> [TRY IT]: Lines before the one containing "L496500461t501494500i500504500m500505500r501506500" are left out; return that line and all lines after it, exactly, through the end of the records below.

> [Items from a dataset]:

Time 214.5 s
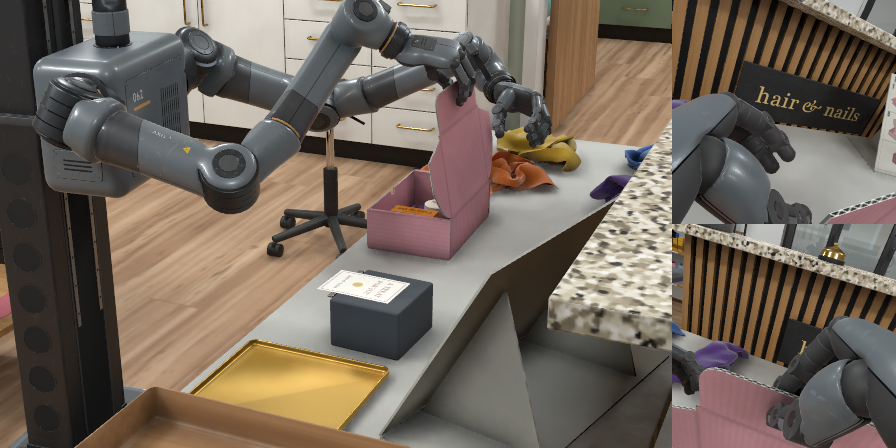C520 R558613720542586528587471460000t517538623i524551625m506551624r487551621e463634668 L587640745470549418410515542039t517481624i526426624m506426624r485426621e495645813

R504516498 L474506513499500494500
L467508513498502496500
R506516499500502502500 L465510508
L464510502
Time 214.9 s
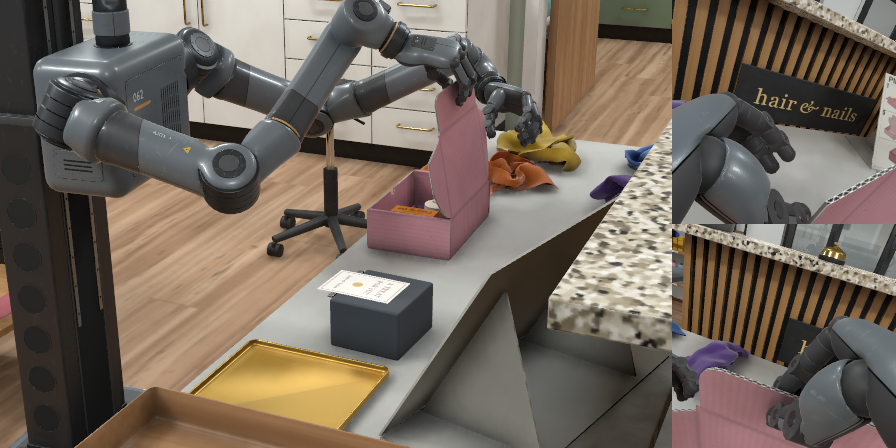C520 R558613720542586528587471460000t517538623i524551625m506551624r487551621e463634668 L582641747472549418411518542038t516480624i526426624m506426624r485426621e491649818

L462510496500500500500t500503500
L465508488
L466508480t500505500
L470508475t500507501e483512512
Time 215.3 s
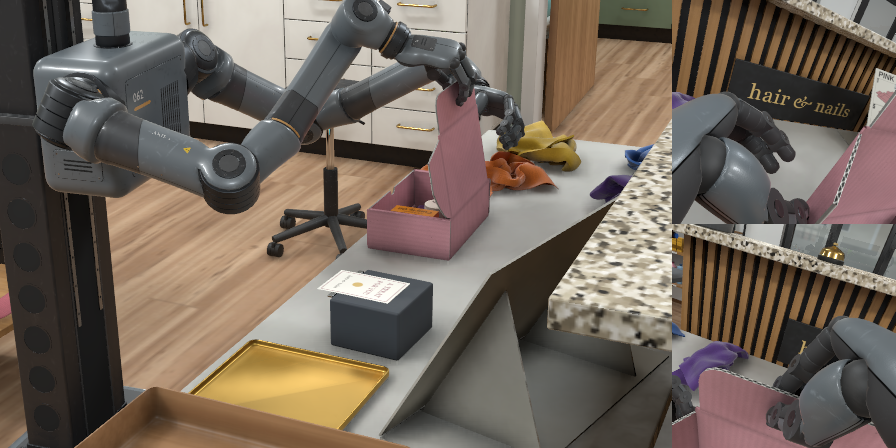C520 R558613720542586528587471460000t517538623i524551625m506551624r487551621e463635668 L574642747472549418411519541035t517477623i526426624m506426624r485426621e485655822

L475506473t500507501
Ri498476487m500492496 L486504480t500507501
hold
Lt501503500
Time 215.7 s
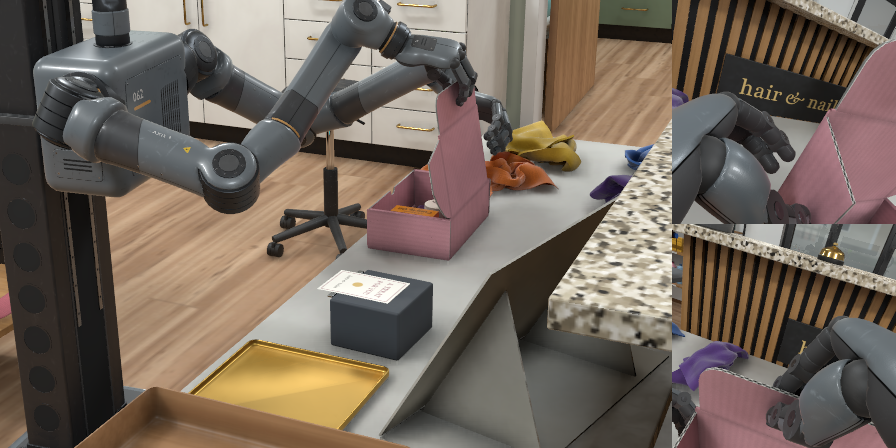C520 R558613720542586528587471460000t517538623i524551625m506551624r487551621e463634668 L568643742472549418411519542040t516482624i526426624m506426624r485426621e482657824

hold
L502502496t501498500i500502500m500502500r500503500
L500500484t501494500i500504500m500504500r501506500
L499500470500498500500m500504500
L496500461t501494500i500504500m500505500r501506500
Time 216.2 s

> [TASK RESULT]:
L496500461t501494500i500504500m500505500r501506500
Time 216.2 s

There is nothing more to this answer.